Analysis of risk factors progression of preterm delivery using electronic health records

BioData Min. 2022 Aug 17;15(1):17. doi: 10.1186/s13040-022-00298-7.

Abstract

Background: Preterm deliveries have many negative health implications on both mother and child. Identifying the population level factors that increase the risk of preterm deliveries is an important step in the direction of mitigating the impact and reducing the frequency of occurrence of preterm deliveries. The purpose of this work is to identify preterm delivery risk factors and their progression throughout the pregnancy from a large collection of Electronic Health Records (EHR).

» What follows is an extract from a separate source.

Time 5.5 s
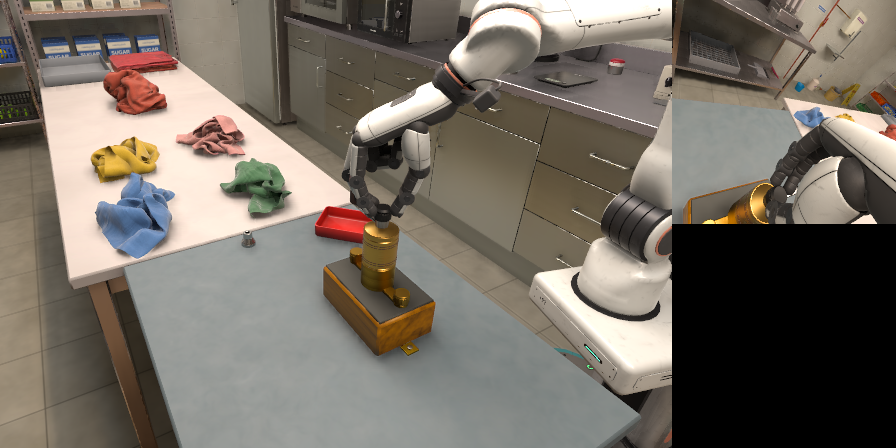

Results: The study cohort includes about 60,000 deliveries in the USA with the complete medical history from EHR for diagnoses, medications and procedures. We propose a temporal analysis of risk factors by estimating and comparing risk ratios and variable importance at different time points prior to the delivery event. We selected the following time points before delivery: 0, 12 and 24 week(s) of gestation. We did so by conducting a retrospective cohort study of patient history for a selected set of mothers who delivered preterm and a control group of mothers that delivered full-term. We analyzed the extracted data using logistic regression and random forests models. The results of our analyses showed that the highest risk ratio and variable importance corresponds to history of previous preterm delivery. Other risk factors were identified, some of which are consistent with those that are reported in the literature, others need further investigation.

Conclusions: The comparative analysis of the risk factors at different time points showed that risk factors in the early pregnancy related to patient history and chronic condition, while the risk factors in late pregnancy are specific to the current pregnancy. Our analysis unifies several previously reported studies on preterm risk factors. It also gives important insights on the changes of risk factors in the course of pregnancy. The code used for data analysis will be made available on github.

Keywords: EHR; Epidemiology; Precision medicine; Predictive models; Pregnancy; Preterm; Progression; Risk factors; Temporal analysis.